Gain vital cybersecurity insights from our analysis of over 23,000 incidents and 5,200 confirmed breaches from around the world—to help minimize risk and keep your business safe.

Hello, and welcome first-time readers! Before you get started on the 2022 Data Breach Investigations Report (DBIR) it might be a good idea to take a look at this section first. (For those of you who are familiar with the report, please feel free to jump over to the introduction) We have been doing this report for a while now, and we appreciate that the verbiage we use can be a bit obtuse at times. We use very deliberate naming conventions, terms and definitions and spend a lot of time making sure we are consistent throughout the report. Hopefully this section will help make all of those more familiar.

Being confident in our data

Starting in 2019 with slanted bar charts, the DBIR has tried to make the point that the only certain thing about information security is that nothing is certain. Even with all the data we have, we’ll never know anything with absolute certainty. However, instead of throwing our hands up and complaining that it is impossible to measure anything in a data-poor environment, or worse yet, just plain making stuff up, we get to work.
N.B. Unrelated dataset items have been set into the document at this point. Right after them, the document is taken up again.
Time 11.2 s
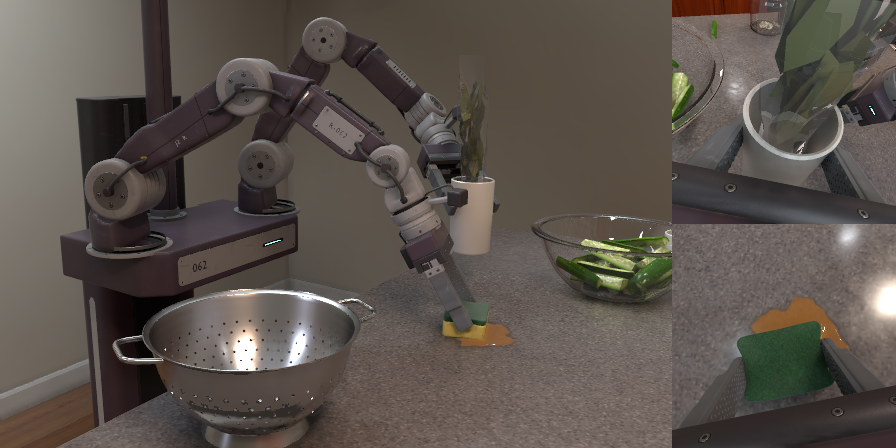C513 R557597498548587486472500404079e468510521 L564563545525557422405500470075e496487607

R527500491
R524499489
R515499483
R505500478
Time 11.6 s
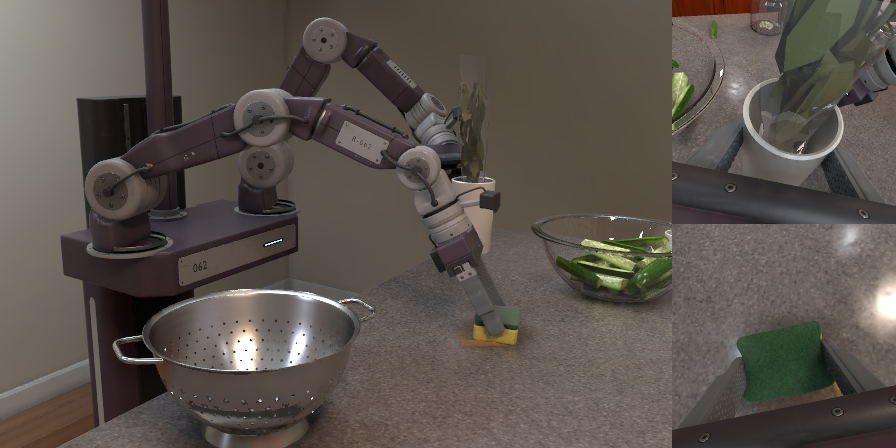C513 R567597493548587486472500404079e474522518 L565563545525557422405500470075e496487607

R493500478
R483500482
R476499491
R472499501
This year you’ll continue to see the team representing uncertainty throughout the report figures.

The examples shown in Figures 1, 2, 3 and 4 all convey the range of realities that could credibly be true. Whether it be the slant of the bar chart, the threads of the spaghetti chart, the dots of the dot plot or the color of the pictogram plot, all convey the uncertainty of our industry in their own special way.

The slanted bar chart will be familiar to returning readers. The slant on the bar chart represents the uncertainty of that data point to a 95% confidence level (which is standard for statistical testing). In layman’s terms, if the slanted areas of two (or more) bars overlap, you can’t really say one is bigger than the other without angering the math gods. 
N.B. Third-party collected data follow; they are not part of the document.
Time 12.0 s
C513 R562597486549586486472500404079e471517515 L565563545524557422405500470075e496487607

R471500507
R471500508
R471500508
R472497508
The dot plot is another returning champion, and the trick to understanding this chart is to remember that the dots represent organizations. If, for instance, there are 200 dots (like in Figure 3), each dot represents 0.5% of organizations. This is a much better way of understanding how something is distributed among organizations, and provides considerably more information than an average or a median. We added more colors and callouts to those in an attempt to make them even more informative.

Spaghetti charts, and our relative newcomer, Pictogram plot, attempt to capture uncertainty in a similar way to slanted bar charts but are more suited for a single proportion.

We hope they make your journey through this complex dataset even smoother than previous years.